QCM : Traduction de l’information génétique — 19 questions

Questions et réponses du QCM

1. Quelle distinction décrit correctement le génome et le protéome d’une cellule ?

Le génome regroupe les gènes, tandis que le protéome regroupe les peptides présents
Le génome regroupe les peptides, tandis que le protéome regroupe les gènes présents
Le génome regroupe les protéines, tandis que le protéome regroupe les acides aminés libres
Le génome regroupe les ARN, tandis que le protéome regroupe les séquences régulatrices

Le génome regroupe les gènes, tandis que le protéome regroupe les peptides présents

Explication

Le génome correspond à l’ensemble des gènes d’une cellule, alors que le protéome correspond à l’ensemble des peptides présents. Confondre ces notions revient à attribuer au génome la description des produits protéiques.

2. Pourquoi le protéome d’une cellule peut-il varier davantage que son génome ?

Parce qu’il dépend de nombreux facteurs qui influencent les produits issus de la transcription
Parce qu’il est constitué de gènes qui s’ajoutent lors de chaque synthèse protéique
Parce qu’il correspond à une séquence stable qui change selon les divisions cellulaires
Parce qu’il dépend principalement de la présence de la membrane nucléaire

Parce qu’il dépend de nombreux facteurs qui influencent les produits issus de la transcription

Explication

Le protéome dépend de nombreux facteurs et résulte de l’expression du génome, ce qui explique sa variabilité. Le génome, lui, subit relativement peu de modifications et ne correspond pas aux peptides produits.

3. Dans quel compartiment une traduction eucaryote peut-elle avoir lieu ?

Dans le centrosome, la membrane plasmique ou le nucléoplasme
Dans l’appareil de Golgi, le lysosome ou l’espace nucléaire
Dans le cytosol, la mitochondrie ou au niveau du réticulum endoplasmique
Dans l’espace nucléaire, le nucléole ou la matrice extracellulaire

Dans le cytosol, la mitochondrie ou au niveau du réticulum endoplasmique

Explication

La traduction se déroule dans le cytoplasme ou le cytosol, dans la mitochondrie, ou au niveau de la membrane du réticulum endoplasmique. L’espace nucléaire eucaryote n’est pas un lieu de traduction.

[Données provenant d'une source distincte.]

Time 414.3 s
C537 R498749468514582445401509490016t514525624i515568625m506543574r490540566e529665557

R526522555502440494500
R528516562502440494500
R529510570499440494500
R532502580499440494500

4. Quel rôle est associé au site A et au site E d’un ribosome ?

Le site A libère l’ARNt désacétylé et le site E accueille l’aminoacyl-ARNt
Le site A accueille l’aminoacyl-ARNt et le site E libère l’ARNt désacétylé
Le site A catalyse la transcription et le site E reconnaît le codon initiateur
Le site A fixe l’ARNm et le site E assemble les deux sous-unités

Le site A accueille l’aminoacyl-ARNt et le site E libère l’ARNt désacétylé

Explication

Le site A reçoit l’ARNt chargé d’un acide aminé, tandis que le site E sert à l’éjection de l’ARNt désacétylé. Le site P est associé au maintien de l’ARNt portant la chaîne peptidique.

5. Quelle condition permet l’association de la grande sous-unité ribosomique avec la petite sous-unité ?

La présence d’une membrane du réticulum organise leur assemblage
La fixation d’un peptide naissant stabilise leur première interaction
La présence d’un ARNm permet leur association fonctionnelle
La présence d’un ARNt chargé déclenche directement leur association

La présence d’un ARNm permet leur association fonctionnelle

Explication

La grande sous-unité ne peut s’associer à la petite qu’en présence d’un ARNm. Un ARNt chargé ou une membrane peuvent intervenir dans certains contextes, mais ne constituent pas la condition indiquée pour cette association.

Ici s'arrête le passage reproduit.